William T. Cavanaugh, Torture and Eucharist, 243.
Stanley Hauerwas and William Willimon, Resident Aliens, 129
Rowan Williams, "One Holy Catholic and Apostolic Church"
John Colwell, Living the Story, 185
Stanley Hauerwas, "Character, Growth and Narrative in the Christian Life," in The Hauerwas Reader, 249.


See also

Unity and Exclusion
The Minimum

6 comments:

Matthew Francis said...

Thank you, Kyle. This is very well-phrased, and full of charity and life. If this is what you cut out, I'd love to see what you left in!

Anonymous said...

Seems spot on to me, I commend you.

What is interesting though is excommunication and the almost uniquely Protestant idea of splitting away and forming a new church, which tends to happen when people are put out of one church, they just form another one and often declare their former church to be illegitimate or inauthentic, which has massive problems for Christian holiness. For instance: the church is holy - can you split from a church, start a new one, and still consider yourself to be a part of the body of Christ and to be holy? It's a really serious issue that I don't think we really appreciate.
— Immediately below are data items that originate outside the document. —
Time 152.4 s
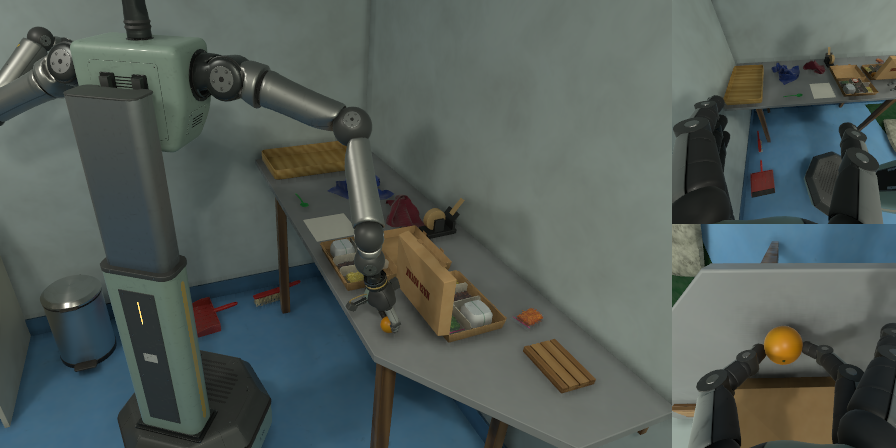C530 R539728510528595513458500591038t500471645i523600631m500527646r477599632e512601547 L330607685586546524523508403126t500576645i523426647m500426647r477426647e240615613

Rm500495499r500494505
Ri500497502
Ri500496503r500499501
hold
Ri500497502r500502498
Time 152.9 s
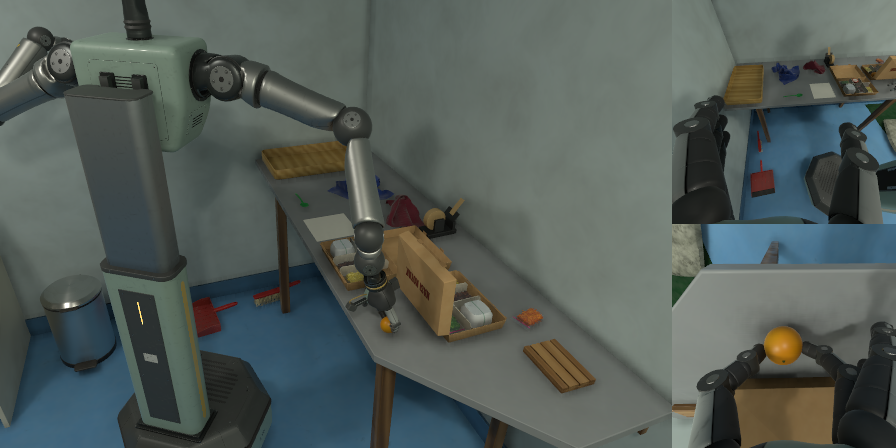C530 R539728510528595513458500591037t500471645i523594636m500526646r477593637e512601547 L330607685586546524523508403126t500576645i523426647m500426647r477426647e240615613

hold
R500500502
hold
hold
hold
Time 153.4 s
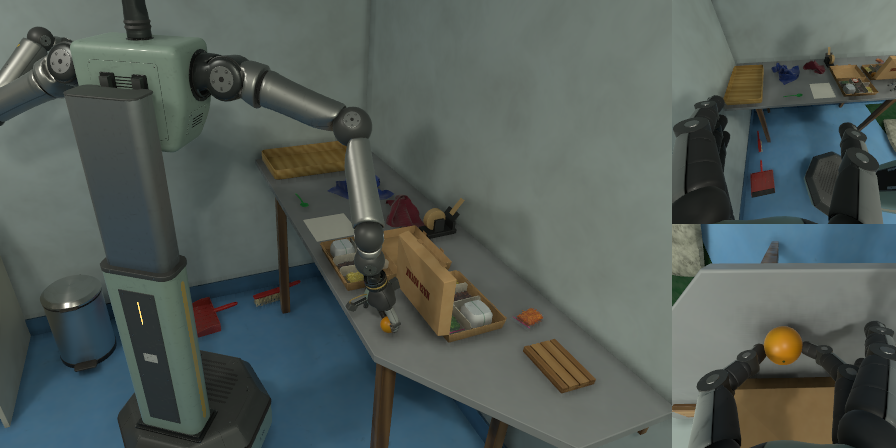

So as far as excommunicating someone goes, it needs to be made clear that they are out of the Church (capital C) period, it's not just an invitation to start a new church. This also raises questions about where ecclesial authority lies etc, but I'd be in danger of rambling. Any other thoughts on the matter?

Kyle said...

Thanks, Matthew!

Steven, I think you're dead-on. I wouldn't consider excommunication a local deal, but definately a catholic deal. And if a group of people can't figure out how to be Christians together for the long haul, that's a major failure in being Christians.

Booyah!

Jared Cramer said...

given your caveats, it works for me.

James Church said...

Kyle,

I will ask you to excuse me for copying this link into your comments. I cannot help but see the similarities between your own writing and something I put together a month or so ago. But I wonder what you think?

http://intentionalchristiancommunity.blogspot.com/2006/08/character-communion-and-identity-of.html

Kyle said...

Hey, it's good. Thanks for bringing it to my attention.